One thing I liked about my artwork was that it was artistic - while you might not like my style, as long as I didn't let myself get lost in the details the stuff I did had a very artistic quality to it. Some artists are technically very brilliant but their stuff just doesn't have any soul to it. It's got no passion, no real beauty, nothing like that. It might capture the look of something, but it never captured its spirit.

Some of my paintings were almost abstract - I really loved slapping down the colors and forms. Up close they look like nothing... but step back... and that's a different story.

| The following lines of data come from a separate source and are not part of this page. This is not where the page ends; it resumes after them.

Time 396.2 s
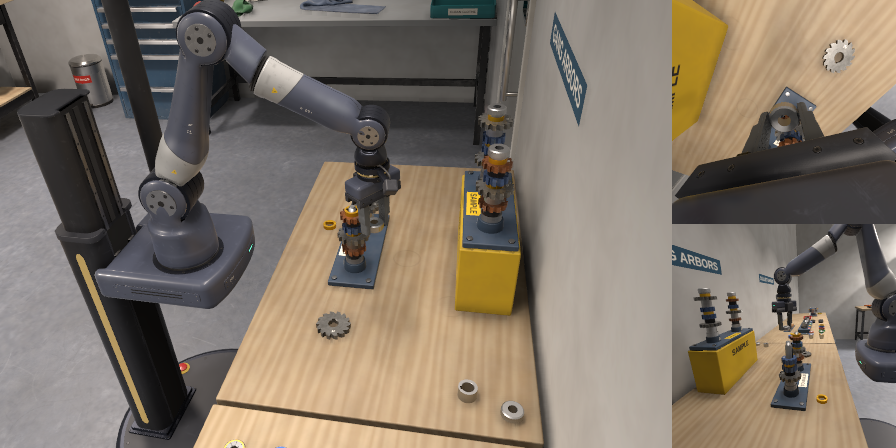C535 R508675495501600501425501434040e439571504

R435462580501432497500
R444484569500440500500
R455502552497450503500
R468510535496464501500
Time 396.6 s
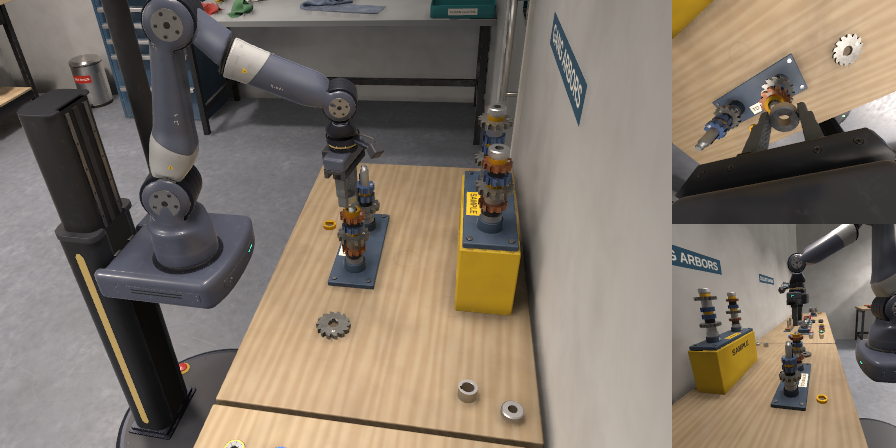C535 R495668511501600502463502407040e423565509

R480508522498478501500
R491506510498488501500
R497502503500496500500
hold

Take a look at my paintings here: http://www.nachtwache.org/~ntang/gallery/art/paintings/ . They're immediately recognizable, as far as subject matter, I think, from the thumbnails. Click on the link to the medium-sized version of each. Then back out and look at the large version of each. The large versions (slightly larger than life-size) of each are close to unrecognizable - they look almost like random sets of brushstrokes. But when you step back a little (the medium size, or the thumbnails) you can tell what they are. You can tell _exactly_ what they are, I think. You can feel what they are. Now, those aren't perfect by any means - hell, I painted them in high school, without much experience with oil paints, and each is a somewhat different style from the others. But I think you get my point, if I still have one by now.

The interesting thing is that I get lost in the details. Not in those, obviously, as I was successful in making myself step back and paint what I felt instead of what I saw. Some of my other paintings, though, I lost myself in trying to capture all of the details, and they came out as horrendous messes. I really hated them. They were utterly terrible.

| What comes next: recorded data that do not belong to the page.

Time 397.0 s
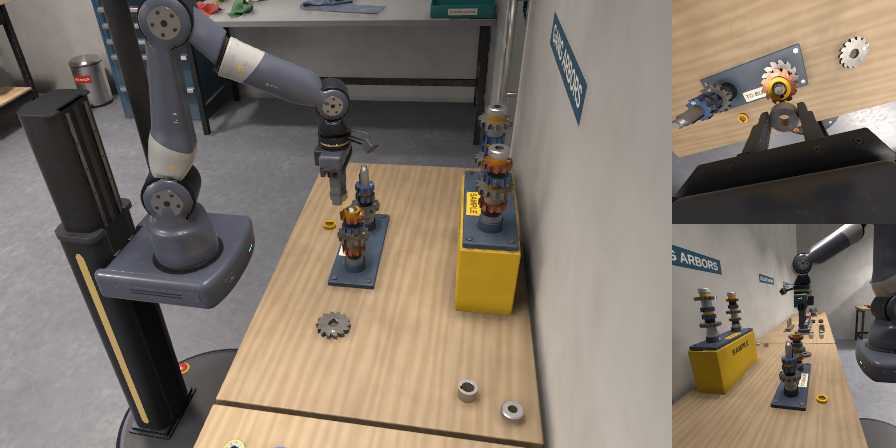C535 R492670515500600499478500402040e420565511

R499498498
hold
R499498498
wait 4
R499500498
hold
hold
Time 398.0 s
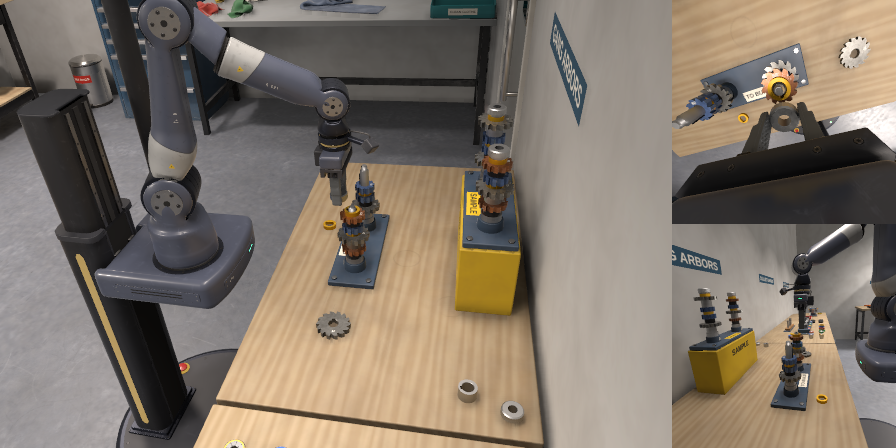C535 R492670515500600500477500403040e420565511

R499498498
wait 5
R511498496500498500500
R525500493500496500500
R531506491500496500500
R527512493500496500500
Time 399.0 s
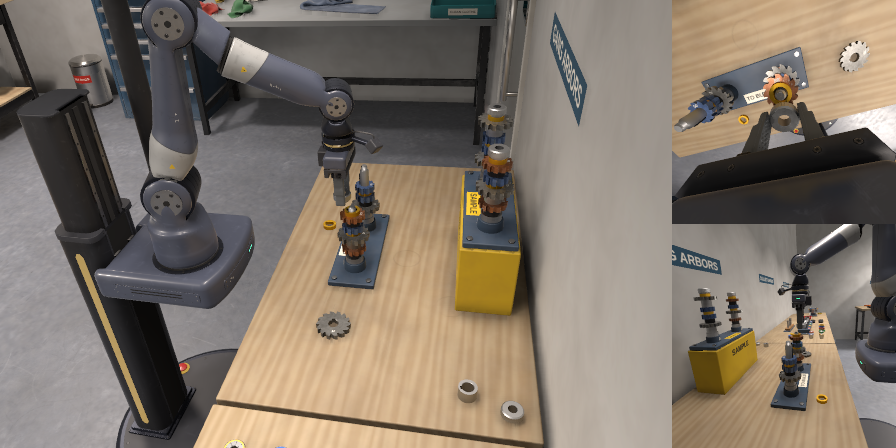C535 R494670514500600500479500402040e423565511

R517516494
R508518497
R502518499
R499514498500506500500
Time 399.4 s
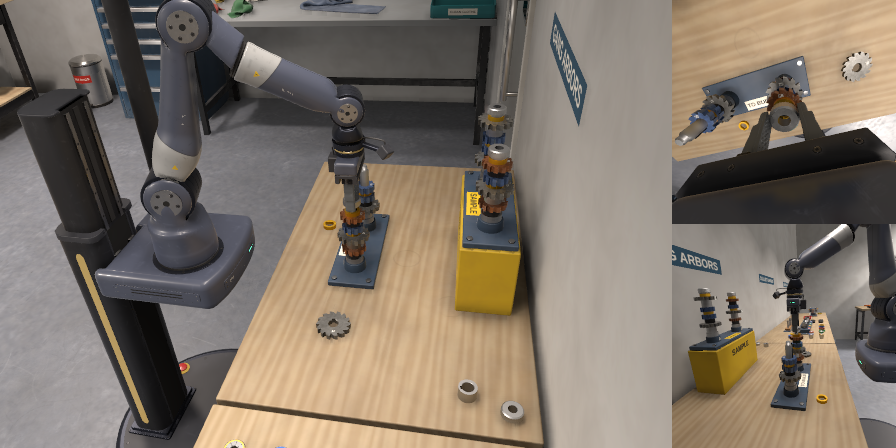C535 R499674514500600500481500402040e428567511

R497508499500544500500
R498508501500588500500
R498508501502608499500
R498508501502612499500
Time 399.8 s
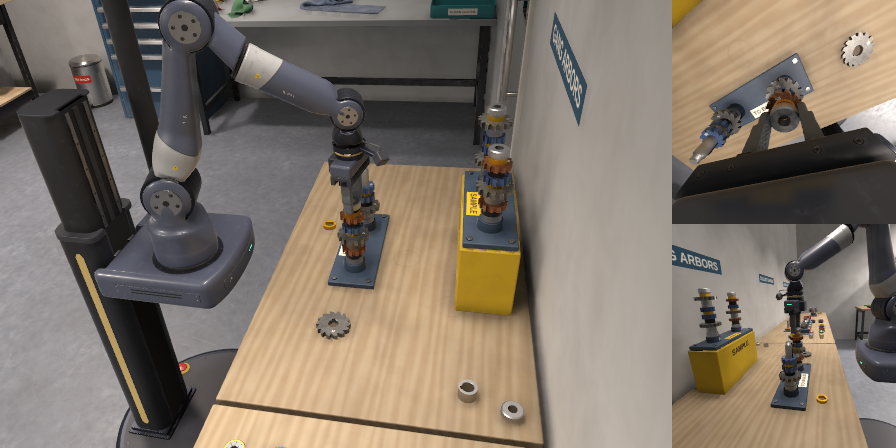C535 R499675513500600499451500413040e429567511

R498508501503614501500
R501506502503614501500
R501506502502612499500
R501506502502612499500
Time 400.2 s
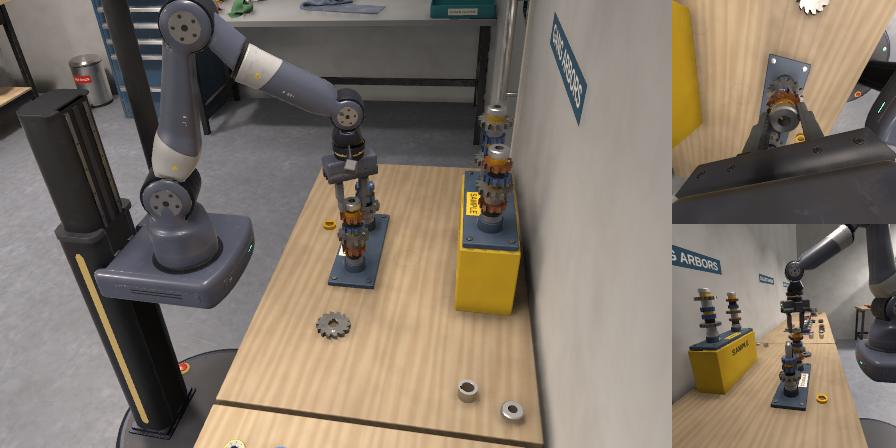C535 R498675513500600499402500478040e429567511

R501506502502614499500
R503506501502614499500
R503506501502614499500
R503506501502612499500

My drawing teacher at NYU told me I needed to loosen up and worry about the details less. Apparently I did the same thing there, although not as much as in some of those paintings in high school.

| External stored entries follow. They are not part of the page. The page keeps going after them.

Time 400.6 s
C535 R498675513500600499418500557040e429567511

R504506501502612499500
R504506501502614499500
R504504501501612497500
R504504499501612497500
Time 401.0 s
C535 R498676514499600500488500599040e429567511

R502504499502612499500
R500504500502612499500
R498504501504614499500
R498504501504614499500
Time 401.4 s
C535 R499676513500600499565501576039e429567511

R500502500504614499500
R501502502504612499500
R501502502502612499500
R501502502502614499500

And that, in a nutshell, seems to be my "problem". If I can pull back to a bird's eye view, I'm good at what I do. When I try to narrow down to the nitty gritties, though, I get lost in the details and end up confusing myself. It happened with my art, it happened with foreign languages, and it happens when I try to code. I'm not useless with details, mind you, but my strength is not at the low-level stuff. It's really disappointing, because in order to become an uber-geek hacker legend, you have to be good at the low-level shit. No one seems to respect a geek who can't manage more than a passable level of proficiency in perl or even worse struggles with c (although, again, that might not be true nowadays). I've always been relegated to the back ends of any group of geeks, as I just am not good hacker material.

But that's the other funny thing. My strengths mean that I tend to be very good at some things, like technical design and architecture, and at understanding systems, at troubleshooting problems, at figuring things out. Things that trip up some really bright people are simple for me. The problem is, they aren't the sort of strengths that are valued in the community that I seem to fit into best, namely the geek/hacker/open-source community that has sprung up all of a sudden recently.

So I stay on the sidelines, never really diving in. Sigh. And that's the story of my life. I've never quite seemed to fit into any group, in part because I've never let myself be defined by the group, and that's not generally appreciated. I value my individual nature and I value my strengths and I try to compensate for my weaknesses, but I'm not good at denying any of them. Hell, sometimes I emphasize them. I'm stubborn, too, and if I feel pressure from a group to fit in or leave, I tend to leave. I'm not good at fitting in, I don't know how to do it. I'm almost proud of it, sometimes, but it makes for a lonely existence.

Ah well. Anyway, enough rambling. I need to get ready for bed soon.